The chapel dates from 1721 on land donated by Nathan Mort of neighbouring Alder House
It is built in rustic brick, in Flemish bond on a rubble sandstone plinth, with stone quoins, an eaves cornice and a slate roof. The side elevations have three bays and the rear four bays, both have round-arched windows. On the roof is a small cupola housing a single bell. A two-storey extension was added on the south side in 1901. Its facade has a gable pediment with an oculus within the tympanum. There is a fanlight above the double doors with a sundial above and a commemorative plaque above that.

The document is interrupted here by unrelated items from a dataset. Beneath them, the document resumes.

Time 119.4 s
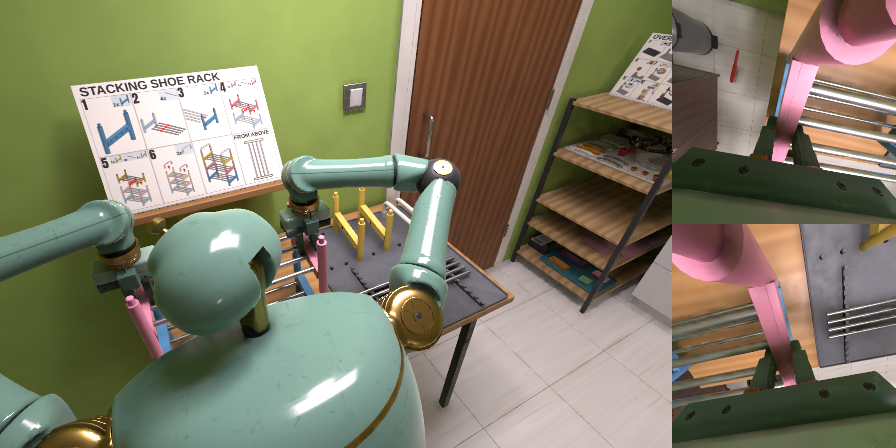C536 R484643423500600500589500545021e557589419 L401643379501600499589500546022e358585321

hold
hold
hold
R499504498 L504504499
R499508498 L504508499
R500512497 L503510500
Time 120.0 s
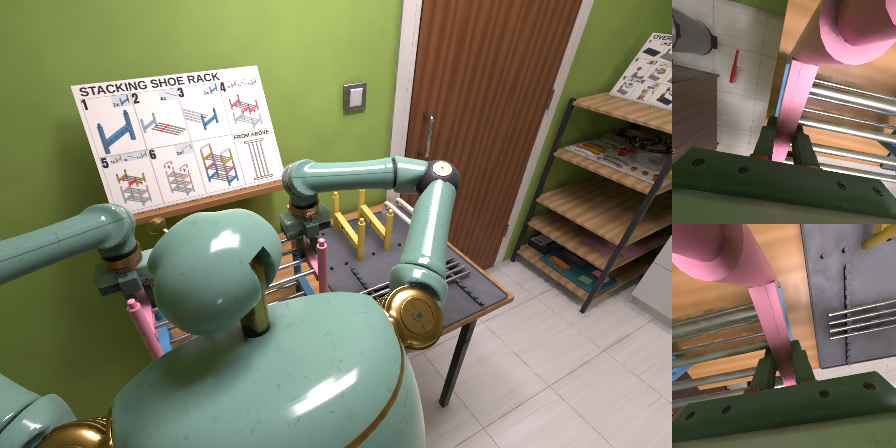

Nikolaus Pevsner considers the chapel "has the best-preserved C18 ecclesiastical interior in South Lancashire". The original box pews are in place upstairs and down, there is a three tier pulpit on the north wall. The galleries on the east, south and west sides are accessed by staircases with turned balusters. The galleries are supported by six turned Doric oak columns which continue through the gallery to support the plaster ceiling. A nail studded oak door separating the chapel from the vestry is thought to be from the original 1645 chapel. Other surviving artefacts brought from the 1645 building are the communion table and two Commonwealth silver communion cups gifted by Robert Mort in 1654. The cups are not kept at the chapel and are rarely displayed. Some of the stained glass windows are by Shrigley and Hunt.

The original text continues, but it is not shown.